828 P.2d 276, 73 Haw. 100, 1992 Haw. LEXIS 30
CourtHawaii Supreme Court
DecidedMarch 25, 1992
DocketNO. 15310
StatusPublished
Cited by9 cases

This text of 828 P.2d 276 (State v. Echineque) is published on Counsel Stack Legal Research, covering Hawaii Supreme Court primary law. Counsel Stack provides free access to over 12 million legal documents including statutes, case law, regulations, and constitutions.

Bluebook
State v. Echineque, 828 P.2d 276, 73 Haw. 100, 1992 Haw. LEXIS 30 (haw 1992).

Opinion

OPINION OF THE COURT BY

PADGETT, J.

Appellant Arwin R. Echineque (appellant) appeals from a judgment and sentence entered by the First Circuit Court after a jury had found him guilty of assault in the first degree in violation of HRS § 707-710.

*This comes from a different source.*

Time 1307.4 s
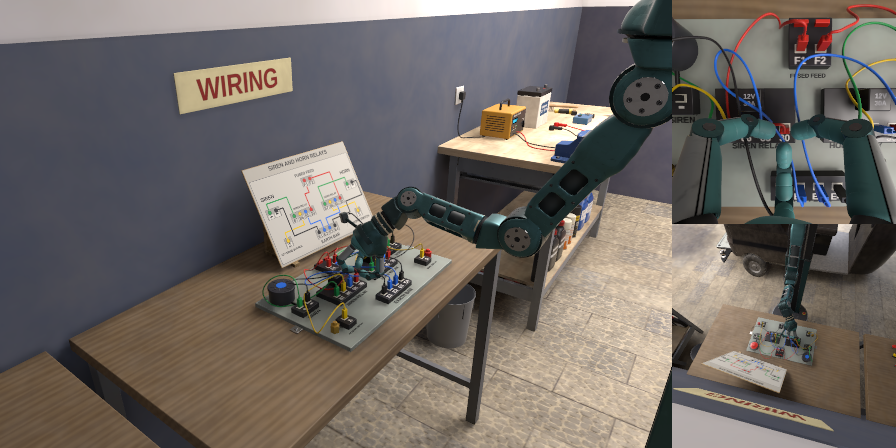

Appellant contends that the conviction should be reversed because the trial judge, over objection, employed a method of impaneling the jury which does not comply with the provisions of *101 HRS § 635-26(a). We agree, vacate the judgment, and remand the case for a new trial. HRS § 635-26 provides as follows:

Impaneling, (a) At the trial of any cause requiring a jury, in any circuit court, the clerk of the court shall draw by lot such jury, to the number of twelve, . from the box containing the names of such persons as have been duly summoned to attend as trial jurors, and who are not excused from attendance; and if any of the twelve be challenged and set aside, the clerk shall continue to draw by lot from the box until twelve impartial jurors are obtained, when they shall be sworn as the jurors for the trial of the cause. If so directed by the court, additional jurors shall be drawn and impaneled to sit as alternate jurors.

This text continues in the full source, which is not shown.